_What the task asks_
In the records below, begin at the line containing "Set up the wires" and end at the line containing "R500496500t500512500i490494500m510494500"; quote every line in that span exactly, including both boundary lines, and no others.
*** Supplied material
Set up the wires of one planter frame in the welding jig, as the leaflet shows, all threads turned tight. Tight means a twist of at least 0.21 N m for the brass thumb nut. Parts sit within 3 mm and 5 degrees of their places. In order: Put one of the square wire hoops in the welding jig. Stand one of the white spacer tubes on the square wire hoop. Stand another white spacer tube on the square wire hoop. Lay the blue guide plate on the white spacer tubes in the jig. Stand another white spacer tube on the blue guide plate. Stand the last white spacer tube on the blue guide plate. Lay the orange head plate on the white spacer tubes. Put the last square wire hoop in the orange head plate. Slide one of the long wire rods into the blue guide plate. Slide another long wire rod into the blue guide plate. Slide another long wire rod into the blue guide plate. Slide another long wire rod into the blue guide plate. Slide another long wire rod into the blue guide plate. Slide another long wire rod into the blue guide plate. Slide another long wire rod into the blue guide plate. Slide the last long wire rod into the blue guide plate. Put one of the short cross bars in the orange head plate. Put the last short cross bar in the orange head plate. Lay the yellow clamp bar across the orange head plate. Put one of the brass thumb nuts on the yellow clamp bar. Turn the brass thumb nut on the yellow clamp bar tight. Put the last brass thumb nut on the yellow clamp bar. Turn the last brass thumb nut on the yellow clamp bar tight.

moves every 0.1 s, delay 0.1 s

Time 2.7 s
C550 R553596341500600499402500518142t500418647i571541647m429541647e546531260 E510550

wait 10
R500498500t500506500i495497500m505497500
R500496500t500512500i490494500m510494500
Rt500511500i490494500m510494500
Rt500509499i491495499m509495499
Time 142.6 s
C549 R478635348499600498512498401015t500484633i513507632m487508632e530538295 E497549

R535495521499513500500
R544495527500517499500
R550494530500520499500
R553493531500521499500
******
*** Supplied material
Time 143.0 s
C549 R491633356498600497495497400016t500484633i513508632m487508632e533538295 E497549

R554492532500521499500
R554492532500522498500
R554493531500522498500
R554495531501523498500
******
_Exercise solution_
Set up the wires of one planter frame in the welding jig, as the leaflet shows, all threads turned tight. Tight means a twist of at least 0.21 N m for the brass thumb nut. Parts sit within 3 mm and 5 degrees of their places. In order: Put one of the square wire hoops in the welding jig. Stand one of the white spacer tubes on the square wire hoop. Stand another white spacer tube on the square wire hoop. Lay the blue guide plate on the white spacer tubes in the jig. Stand another white spacer tube on the blue guide plate. Stand the last white spacer tube on the blue guide plate. Lay the orange head plate on the white spacer tubes. Put the last square wire hoop in the orange head plate. Slide one of the long wire rods into the blue guide plate. Slide another long wire rod into the blue guide plate. Slide another long wire rod into the blue guide plate. Slide another long wire rod into the blue guide plate. Slide another long wire rod into the blue guide plate. Slide another long wire rod into the blue guide plate. Slide another long wire rod into the blue guide plate. Slide the last long wire rod into the blue guide plate. Put one of the short cross bars in the orange head plate. Put the last short cross bar in the orange head plate. Lay the yellow clamp bar across the orange head plate. Put one of the brass thumb nuts on the yellow clamp bar. Turn the brass thumb nut on the yellow clamp bar tight. Put the last brass thumb nut on the yellow clamp bar. Turn the last brass thumb nut on the yellow clamp bar tight.

moves every 0.1 s, delay 0.1 s

Time 2.7 s
C550 R553596341500600499402500518142t500418647i571541647m429541647e546531260 E510550

wait 10
R500498500t500506500i495497500m505497500
R500496500t500512500i490494500m510494500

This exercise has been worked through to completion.